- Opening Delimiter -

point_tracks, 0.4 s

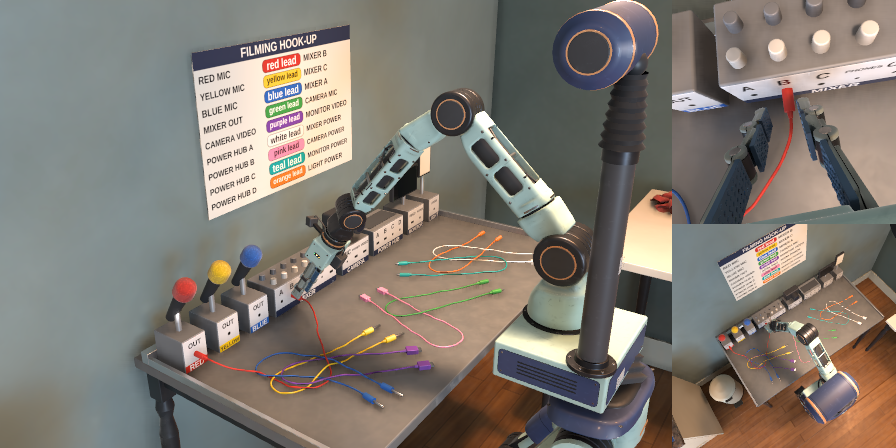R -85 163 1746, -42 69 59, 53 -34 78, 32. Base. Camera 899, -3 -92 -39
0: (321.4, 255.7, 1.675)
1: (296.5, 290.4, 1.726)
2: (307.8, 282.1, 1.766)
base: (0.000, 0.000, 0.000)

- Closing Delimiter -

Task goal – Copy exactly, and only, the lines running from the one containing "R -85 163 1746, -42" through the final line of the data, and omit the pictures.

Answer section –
R -85 163 1746, -42 69 59, 53 -34 78, 32. Base. Camera 899, -3 -92 -39
0: (321.4, 255.7, 1.675)
1: (296.5, 290.4, 1.726)
2: (307.8, 282.1, 1.766)
base: (0.000, 0.000, 0.000)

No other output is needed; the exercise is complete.